Experiments show that our representation achieves sample-efficiency in a variety of set-ups from simple to complex environments. Building upon the plug and play environments, objects can be arbitrarily added or removed during the run time. To illustrate the effects of local transition model of a class of objects, we consider two cases of (1) learning the local transition models in an inexpensive and fast simulator and then transfer/plug in a new environment (PaPRL-offline), and (2) learning local transition model for each object during the run time (PaPRL-online).
2 Related Works

This work builds upon three areas of related research:
Physics-Based Reinforcement Learning: In physics based reinforcement learning, Deep Lagrangian Networks Lutter et al. (2019) and Interaction Networks Battaglia et al. (2016) aim to reason about the way objects in complex systems interact. Deep Lagrangian Networks (DeLaN) Lutter et al. (2019) encode the physics prior in the form of a differential in the network topology to achieve lower sample complexity and better extrapolation. However, these works use a global transition model. Whilst they can naturally handle arbitrary number of objects, they are not flexible in including new classes of objects. Consequently, new class of objects require complete retraining of the global transition model, and hence, this may not be feasible in a plug and play setting in which the new classes of objects may be introduced at any time.

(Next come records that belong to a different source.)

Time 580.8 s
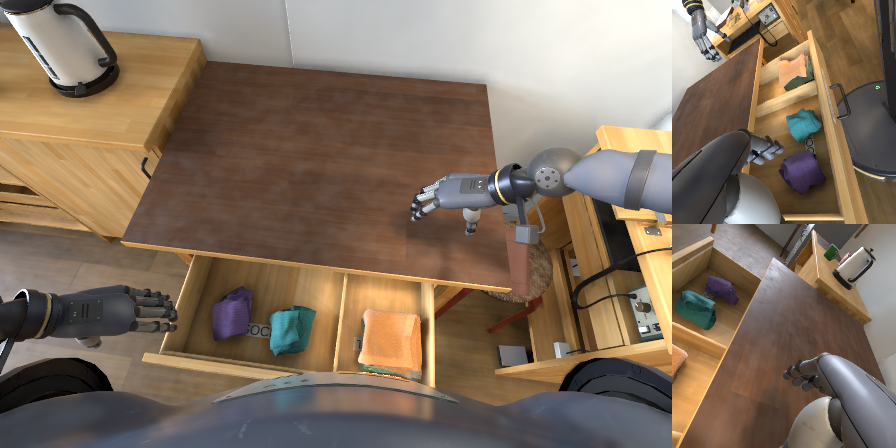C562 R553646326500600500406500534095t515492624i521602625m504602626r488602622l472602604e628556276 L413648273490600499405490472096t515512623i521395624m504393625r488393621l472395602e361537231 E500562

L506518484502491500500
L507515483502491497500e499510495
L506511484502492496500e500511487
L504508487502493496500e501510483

Object-Oriented Reinforcement Learning: Object-oriented MDPs Diuk et al. (2008) are an extension to the standard MDPs to construct the global transition dynamics of the environment and develop an object-oriented non-transferable reinforcement learning. Following this approach some studies address the need for object-centric understanding of the environment Cobo et al. (2013); Garnelo et al. (2016); Keramati et al. (2018), however, they are not naturally transferable to a new scene as the objects’ properties cannot be reused in a new environment. Keramati et al. Keramati et al. (2018) aims to boost the performance of agents in a large state space with sparse reward. Schema networks Kansky et al. (2017) use a vision system that detects and tracks entities in an image. Given the entities, a self-transition variable is defined to represent the probability that a position attribute remains active in the next time step. While this self-transition variable can be sufficient in some video games, it may not be suitable for more complex physical environments with many attributes for objects. Scholz et al. Scholz et al. (2014) propose a A Physics-Based model prior for object-oriented Reinforcement Learning (PBLR) with a focus on Robotics applications. This representation defined a state-space dynamics function in terms of the agent’s beliefs over objects’ inertial parameters and the existence and parametrisation of physical constraints. PBLR’s approach is quite different and the solutions do not translate into the settings of a Plug and Play framework in which every object holds its own inherited properties. Model-based reinforcement learning approaches such as COBRA Watters et al. (2019) aim to learn representations of the world in terms of objects and their interactions and pass this knowledge as a transition model to the single agent and with a global reward model. Hence, this approach cannot be used in a plug and play environment in which the objects are acting based on their own local transition model and their own reward model.
Multi-Agent Reinforcement Learning: These approaches may also be considered as related studies as in our proposed method, objects can perform actions in the environment. However, the focus of multi-agent methods is generally on improving the cooperation setting among agents with same class of attributes to maximise a common long-term return, and thus are not suitable for a plug and play environment where objects can come from a variety of classes. MOO-MDP Da Silva et al. (2017) is a study that combines the concept of object-oriented representation and multi-agent reinforcement learning. This method is a model-free algorithm but uses a global transition model to solve deterministic multi-agent, object-oriented problems with a discrete action. The extracted knowledge from objects are not transferable to a new environment. Model-based multi-Agent reinforcement learning approaches such as Bargiacchi et al. (2020), aim to learn a model of the environment and update a single reward model in a sample-efficient manner with cooperation among agents. We however, are interested in modelling local transition dynamics, and we consider the agents to act independently.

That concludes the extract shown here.